Cette première partie est consacrée au pronostic de Robert Hirsch sur l’imminence d’un déclin de la production mondiale de pétrole.
La seconde partie porte sur ce que le Dr. Hirsch considère comme une “conspiration du silence” autour du peak oil à Washington.
(*) The Impending World Energy Mess, par Robert L. HIRSCH, Roger H. BEZDEK & Robert M. WENDLING. [Les trois auteurs sont associés dans une petite société d’intelligence économique, MISI, Inc, installée à Alexandria, près de Washington DC.] Avant-propos par James R. Schlesinger. Sortie prévue le 1er octobre 2010. Editions Apogee Prime. 256 pages, $29.95.
Entretien avec Robert L. Hirsch (1/2)
[oil man] Dans le livre que vous allez publier, vous cherchez à prouver que la production mondiale de carburants liquide risque de chuter très bientôt. D’après vous, d’ici combien de temps pourrions-nous avoir des problèmes ? Dans dix ans, dans moins de dix ans ?
Une chose d’abord : la base, c’est la production. La production mondiale de pétrole a longtemps progressé, puis elle a stoppé cette progression, et depuis le milieu de l’année 2004, elle fluctue. La production a atteint un ‘plateau’. De son côté la demande, elle, a connu un faible déclin, à cause de la récession économique.
Cette demande augmente à nouveau cette année. Elle est revenue à son niveau d’avant la crise de 2008.
Exact. La production de pétrole fluctue dans une bande de 4 ou 5 %. Ce n’est pas beaucoup. Je pense que la production mondiale de pétrole n’ira pas plus haut.
Quelle est votre hypothèse ?
La production va rester à l’intérieur de cette bande, et d’ici 2 à 5 ans, les extractions mondiales vont entrer en déclin.

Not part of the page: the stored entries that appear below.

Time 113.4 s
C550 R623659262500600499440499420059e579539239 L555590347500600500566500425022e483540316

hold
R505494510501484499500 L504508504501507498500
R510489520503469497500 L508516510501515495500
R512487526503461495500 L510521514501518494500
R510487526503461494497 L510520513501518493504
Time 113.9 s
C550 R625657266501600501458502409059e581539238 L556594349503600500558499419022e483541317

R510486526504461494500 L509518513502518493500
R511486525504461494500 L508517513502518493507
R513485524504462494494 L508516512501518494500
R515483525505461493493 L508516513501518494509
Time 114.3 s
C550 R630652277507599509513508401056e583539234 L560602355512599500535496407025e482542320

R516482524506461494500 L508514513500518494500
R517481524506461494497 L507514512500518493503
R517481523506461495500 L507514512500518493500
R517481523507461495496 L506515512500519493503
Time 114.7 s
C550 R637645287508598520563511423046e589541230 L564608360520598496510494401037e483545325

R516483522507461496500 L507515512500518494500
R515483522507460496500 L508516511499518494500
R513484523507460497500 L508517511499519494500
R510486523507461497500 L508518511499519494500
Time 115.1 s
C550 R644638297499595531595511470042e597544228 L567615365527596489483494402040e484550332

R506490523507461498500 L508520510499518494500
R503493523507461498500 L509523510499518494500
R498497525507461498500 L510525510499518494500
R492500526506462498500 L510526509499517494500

Vous avez donc en tête le même type de terrible scénario que ceux récemment envisagés par le Pentagone, la Lloyd’s et Chatham House, ou encore par l’armée allemande ?
En gros, oui.
Le département de l’énergie américain évoque lui aussi un futur plateau fluctuant, « ondulant », de la production pétrolière. Parlez-vous de la même chose ?
Eux parlent d’un plateau qu’on attendrait quelque part dans le futur. Mais quand on regarde les chiffres, il n’y a pas de doute que nous y sommes déjà.
Un déclin de la production mondiale de pétrole d’ici 2 à 5 ans… Que va-t-il se passer ?
Ce sera la pagaille, et puis tout d’un coup, ce sera évident.
Quel rythme de déclin faut-il selon vous redouter ?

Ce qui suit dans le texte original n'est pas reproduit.